Business

Budweiser in the U.S. to be rebranded 'America' until election day

Beer giant Anheuser-Busch says it will re-brand Budweiser as 'America' on the front of its cans and bottles in the U.S. until the country's election day this November, as part of campaign called 'America is in Your Hands.'

Temporary bottle re-design will also include Pledge of Allegiance, national anthem lyrics

Budweiser is rebranding as America until election day in November. (anheuser-busch.com)

The self-proclaimed King of Beers is apparently big on democracy.

Anheuser-Busch says it will rebrand Budweiser as "America" on the front of its 355-ml cans and bottles in the U.S. until the country's election day this November, as part of campaign called "America is in Your Hands."

"We are embarking on what should be the most patriotic summer that this generation has ever seen, with Copa America Centenario being held on U.S. soil for the first time, Team USA competing at the Rio 2016 Olympic and Paralympic Games," Ricardo Marques, vice-president of Budweiser, said in a statement. "Budweiser has always strived to embody America in a bottle, and we're honored to salute this great nation where our beer has been passionately brewed for the past 140 years."

Multi-national background

The statement does not mention that Budweiser owes its name to a Czech city or that the U.S.-based Anheuser-Busch Companies Inc. is a wholly owned subsidiary of beer giant AB InBev, headquartered in Belgium.

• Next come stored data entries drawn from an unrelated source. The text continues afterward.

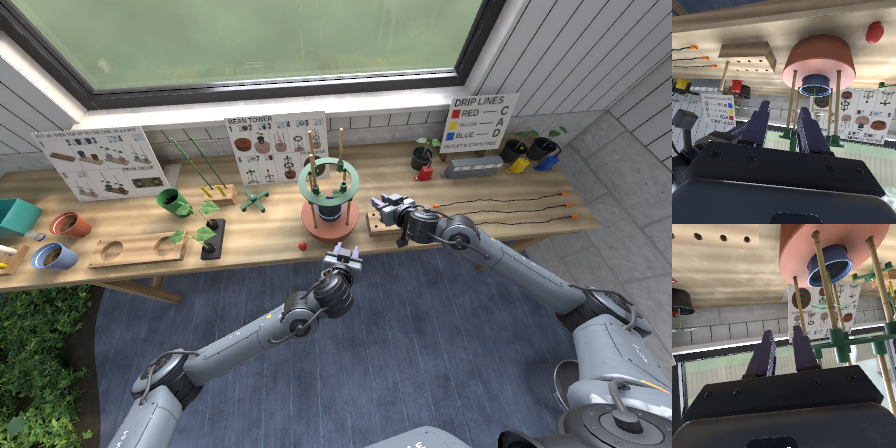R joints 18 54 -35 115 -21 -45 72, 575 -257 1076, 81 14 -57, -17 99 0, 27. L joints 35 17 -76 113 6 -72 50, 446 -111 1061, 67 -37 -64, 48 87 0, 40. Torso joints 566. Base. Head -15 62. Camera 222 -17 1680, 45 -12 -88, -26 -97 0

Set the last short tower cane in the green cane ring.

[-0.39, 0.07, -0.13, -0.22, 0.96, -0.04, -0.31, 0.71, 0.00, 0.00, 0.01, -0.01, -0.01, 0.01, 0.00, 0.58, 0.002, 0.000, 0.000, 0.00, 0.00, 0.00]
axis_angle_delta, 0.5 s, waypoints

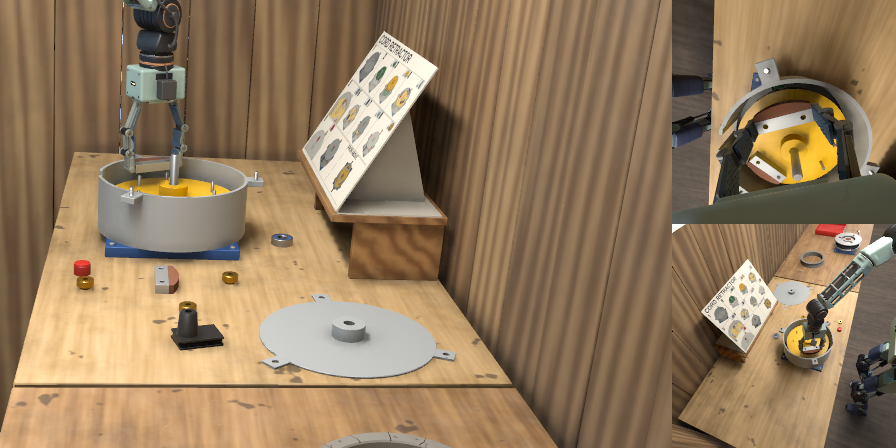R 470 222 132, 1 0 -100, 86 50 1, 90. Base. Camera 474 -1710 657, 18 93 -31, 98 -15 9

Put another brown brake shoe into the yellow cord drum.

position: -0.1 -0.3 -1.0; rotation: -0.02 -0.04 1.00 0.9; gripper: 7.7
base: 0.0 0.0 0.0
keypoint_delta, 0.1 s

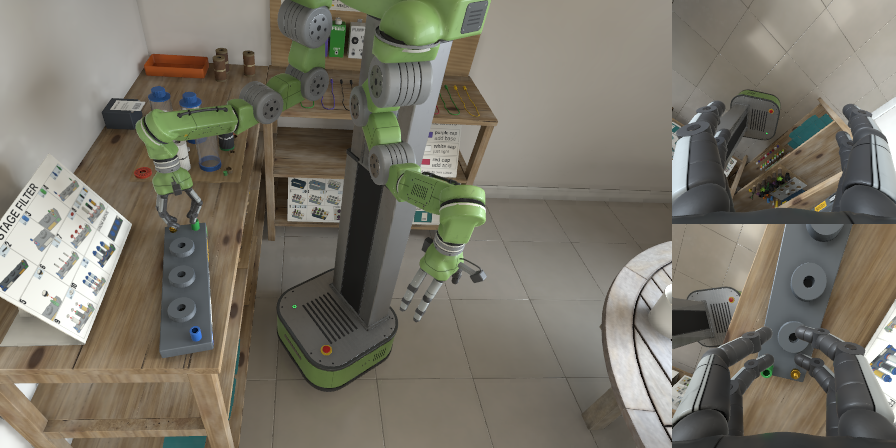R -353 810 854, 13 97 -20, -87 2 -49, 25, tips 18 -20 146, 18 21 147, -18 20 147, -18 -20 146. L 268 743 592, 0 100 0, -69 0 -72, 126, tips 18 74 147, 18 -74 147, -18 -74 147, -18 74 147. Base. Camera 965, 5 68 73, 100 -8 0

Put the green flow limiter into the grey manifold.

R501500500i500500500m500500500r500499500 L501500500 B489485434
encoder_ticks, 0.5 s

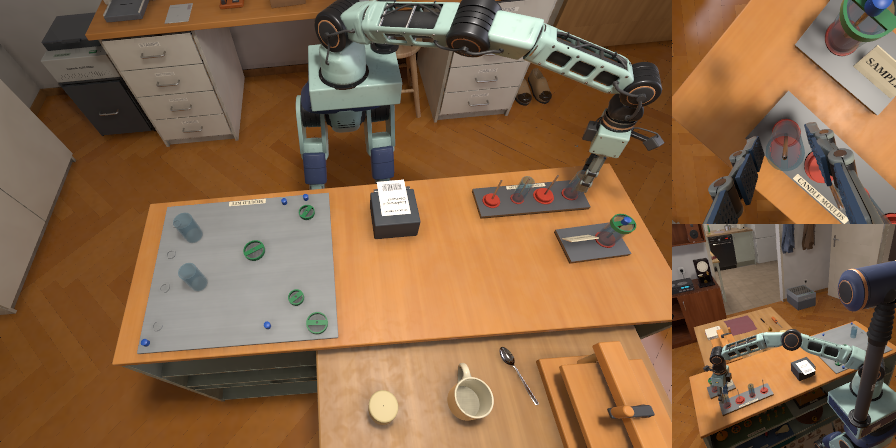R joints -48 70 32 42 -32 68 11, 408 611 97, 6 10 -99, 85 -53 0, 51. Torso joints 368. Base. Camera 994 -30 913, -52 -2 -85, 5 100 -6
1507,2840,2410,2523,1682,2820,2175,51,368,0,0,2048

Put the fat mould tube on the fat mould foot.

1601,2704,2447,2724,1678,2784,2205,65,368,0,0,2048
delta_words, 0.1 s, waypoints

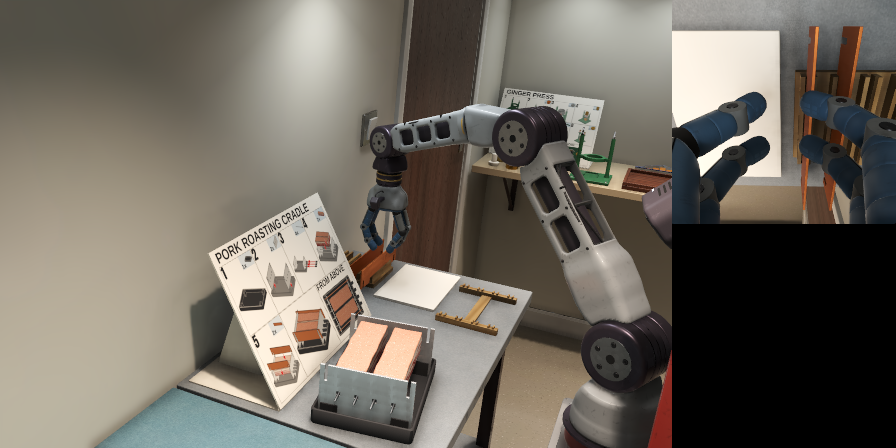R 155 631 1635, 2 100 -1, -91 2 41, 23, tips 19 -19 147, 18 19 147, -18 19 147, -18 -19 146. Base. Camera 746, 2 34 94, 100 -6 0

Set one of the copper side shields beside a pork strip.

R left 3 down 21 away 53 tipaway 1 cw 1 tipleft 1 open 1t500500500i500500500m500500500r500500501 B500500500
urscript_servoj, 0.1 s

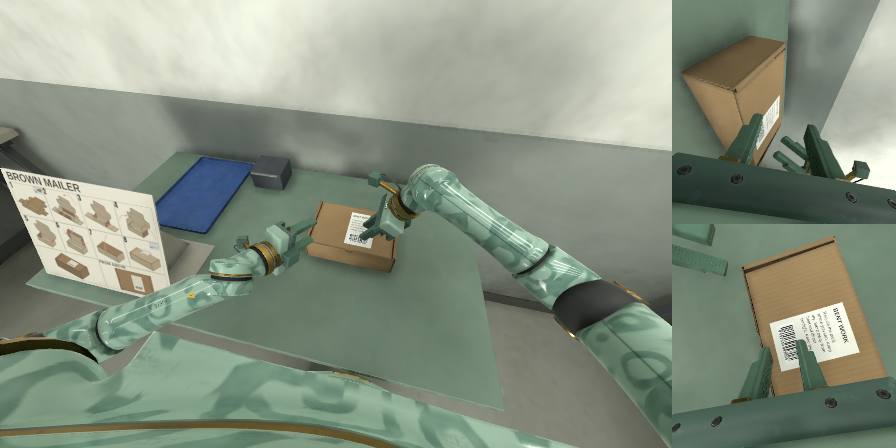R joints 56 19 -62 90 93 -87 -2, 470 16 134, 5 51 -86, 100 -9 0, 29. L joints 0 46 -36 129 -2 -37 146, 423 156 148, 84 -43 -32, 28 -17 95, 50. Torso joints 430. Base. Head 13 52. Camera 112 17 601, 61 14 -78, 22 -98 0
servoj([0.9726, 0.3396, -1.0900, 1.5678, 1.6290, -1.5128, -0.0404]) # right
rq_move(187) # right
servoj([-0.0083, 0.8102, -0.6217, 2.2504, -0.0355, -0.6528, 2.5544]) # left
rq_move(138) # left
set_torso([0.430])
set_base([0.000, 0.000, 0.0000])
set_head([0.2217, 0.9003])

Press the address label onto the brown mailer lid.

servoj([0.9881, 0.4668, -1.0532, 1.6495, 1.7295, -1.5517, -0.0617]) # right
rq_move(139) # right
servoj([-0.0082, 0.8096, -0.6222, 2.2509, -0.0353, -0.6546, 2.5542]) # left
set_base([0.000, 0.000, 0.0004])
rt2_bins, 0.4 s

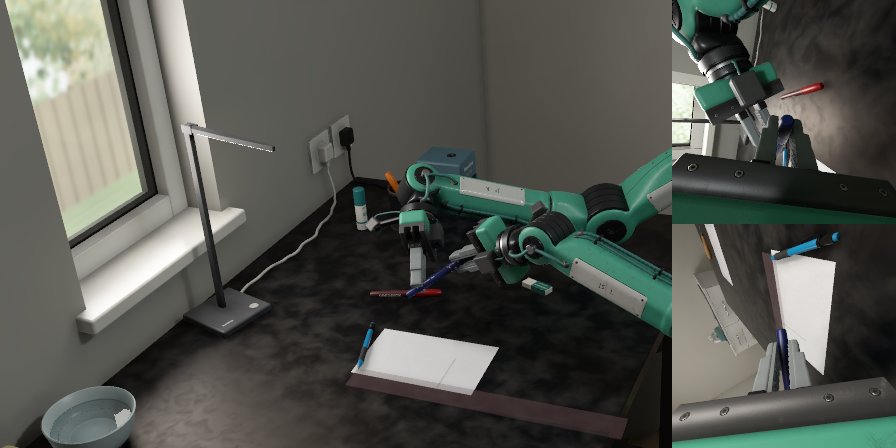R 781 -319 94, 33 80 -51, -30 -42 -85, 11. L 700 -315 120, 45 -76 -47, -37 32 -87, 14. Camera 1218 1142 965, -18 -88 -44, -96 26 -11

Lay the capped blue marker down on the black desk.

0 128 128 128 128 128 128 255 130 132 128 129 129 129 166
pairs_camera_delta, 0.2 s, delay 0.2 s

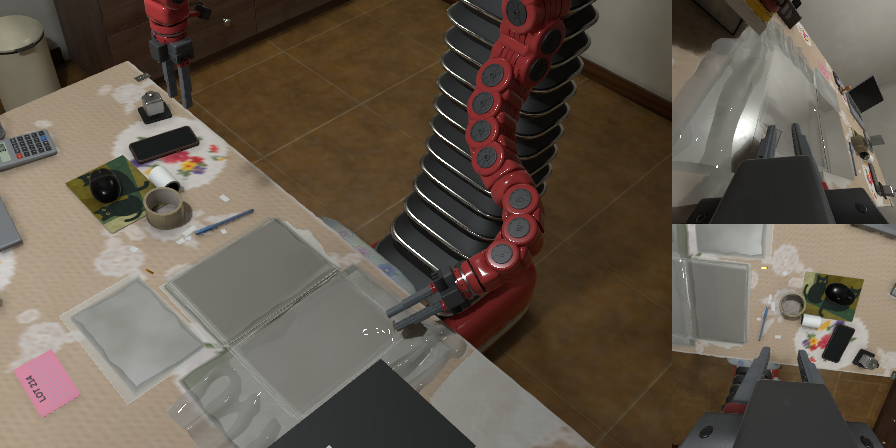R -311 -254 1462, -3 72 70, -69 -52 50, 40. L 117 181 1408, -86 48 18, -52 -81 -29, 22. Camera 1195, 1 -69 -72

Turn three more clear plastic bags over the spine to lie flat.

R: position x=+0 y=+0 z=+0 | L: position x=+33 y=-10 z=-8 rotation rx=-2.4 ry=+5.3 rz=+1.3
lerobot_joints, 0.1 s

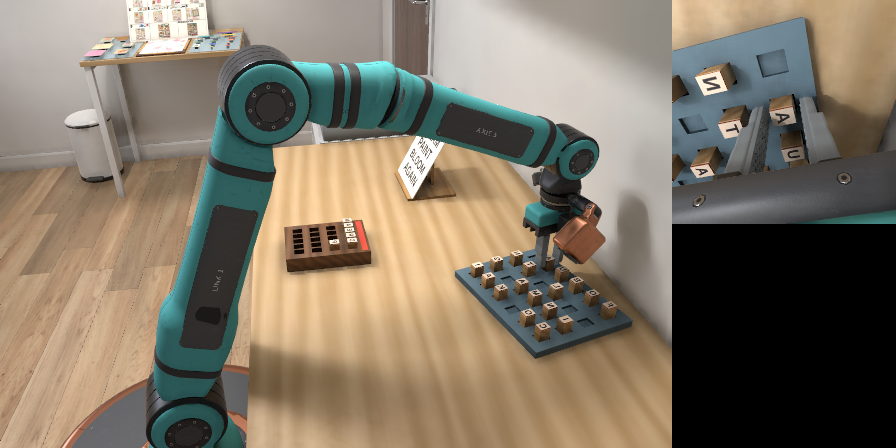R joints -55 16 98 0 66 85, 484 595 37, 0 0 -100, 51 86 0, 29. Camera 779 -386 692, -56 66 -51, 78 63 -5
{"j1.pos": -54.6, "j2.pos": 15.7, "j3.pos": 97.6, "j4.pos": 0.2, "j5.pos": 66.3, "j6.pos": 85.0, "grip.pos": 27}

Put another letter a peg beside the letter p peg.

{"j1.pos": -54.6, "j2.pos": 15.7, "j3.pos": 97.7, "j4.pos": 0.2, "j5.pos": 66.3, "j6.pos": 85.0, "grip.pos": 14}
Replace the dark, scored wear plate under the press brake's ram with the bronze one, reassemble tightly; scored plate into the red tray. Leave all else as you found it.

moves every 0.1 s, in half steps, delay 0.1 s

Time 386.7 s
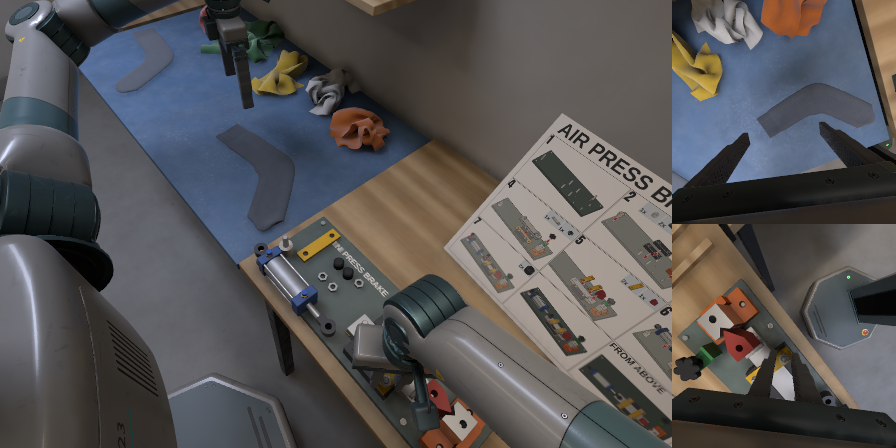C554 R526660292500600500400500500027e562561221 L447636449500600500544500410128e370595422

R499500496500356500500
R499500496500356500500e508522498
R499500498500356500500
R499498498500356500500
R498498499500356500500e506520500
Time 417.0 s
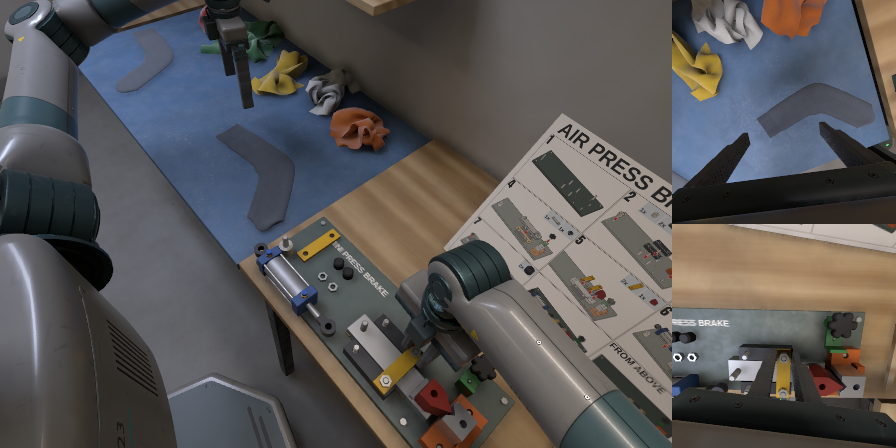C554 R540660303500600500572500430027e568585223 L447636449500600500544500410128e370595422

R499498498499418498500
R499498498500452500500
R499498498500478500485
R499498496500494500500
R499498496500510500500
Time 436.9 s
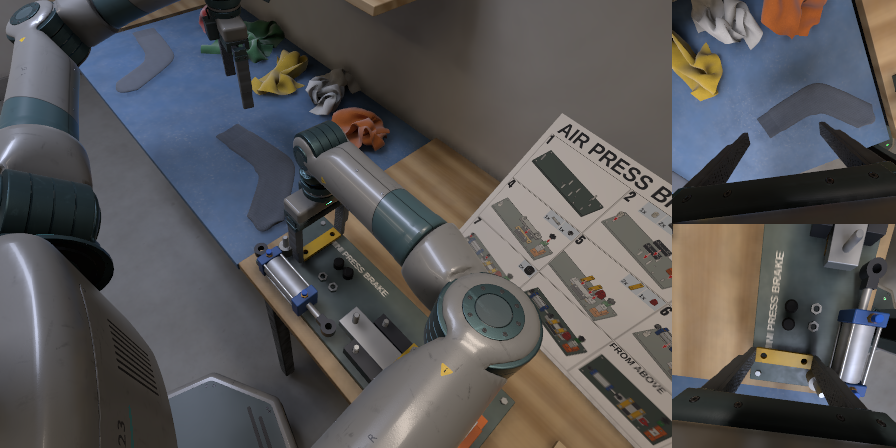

It wasn't immediately clear if any of the altered labels will be sold in Canada. CBC News has sent an interview request to Anheuser-Busch.

The campaign, which starts on May 23, will be featured on television starting in June. The redesign will also include phrases from the U.S. pledge of allegiance, The Star-Spangled Banner and America the Beautiful.

Not Bud's first patriotic ad

While the name of the campaign and its end date tie it to the likely presidential showdown between Democrat Hillary Clinton and Republican Donald Trump, the company's announcement does not mention the campaign beyond "America and Budweiser's shared values of freedom and authenticity."

It's a well-worn path in advertising, particularly as U.S. Independence Day or George Washington's Birthday approaches, when Abraham Lincoln hawks used cars or George Washington routs the British in a shiny Dodge Charger with a big, old American flag sticking out of the passenger window. 

It's not Budweiser's first venture into "America," the brand, either. A year after the Sept. 11 attacks, the Clydesdale horses used in Budweiser advertising were shown in one commercial crossing the Brooklyn Bridge and pausing near the World Trade Center.